8-CPT-2Me-cAMP, sodium salt

8-CPT-2Me-cAMP, sodium salt is a selective agonist of EPAC [1].

Cyclic AMP guanine nucleotide exchange factors (EPACs) are intracellular sensors for cAMP and function as nucleotide exchange factors for the Ras GTPase homologues Rap1 and Rap2 [1].

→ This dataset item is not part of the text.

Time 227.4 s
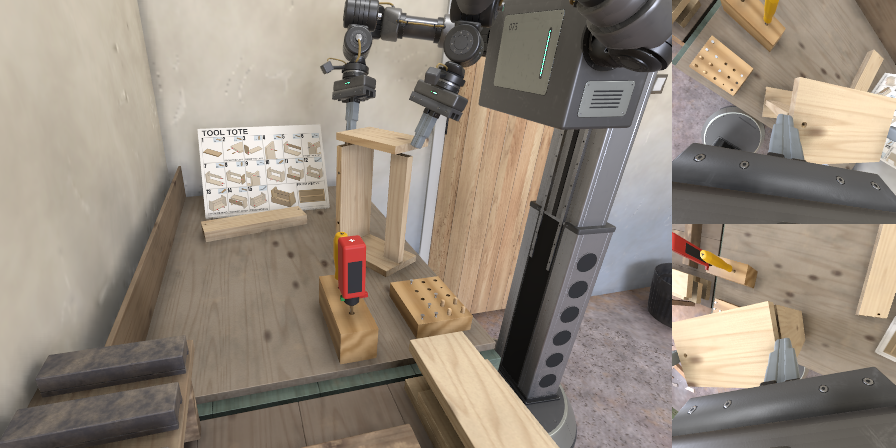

8-CPT-2Me-cAMP, sodium salt is a selective EPAC agonist. 8-CPT-2Me-cAMP increased Rap1 activation by EPAC1. Meantime, light chain 2 (LC2) of the microtubule-associated protein MAP1A increased this response. In LC2- and EPAC1-transfected cells, 8-CPT-2Me-cAMP increased cell adhesion to laminin [1]. In Jurkat Tcells, 8-CPT-2Me-cAMP (100 μM) activated Rap1, which was not affected by H-89, a PKA inhibitor [2]. In 1-LN prostate cancer cells, 8-CPT-2Me-cAMP increased Epac1, p-AktS473 and p-AktT308 in a dose-dependent way. 8-CPT-2Me-cAMP increased p-AktS473 and AktS473 kinase activity by two-three fold. Also, 8-CPT-2Me-cAMP activated mTORC1 and mTORC2 [3].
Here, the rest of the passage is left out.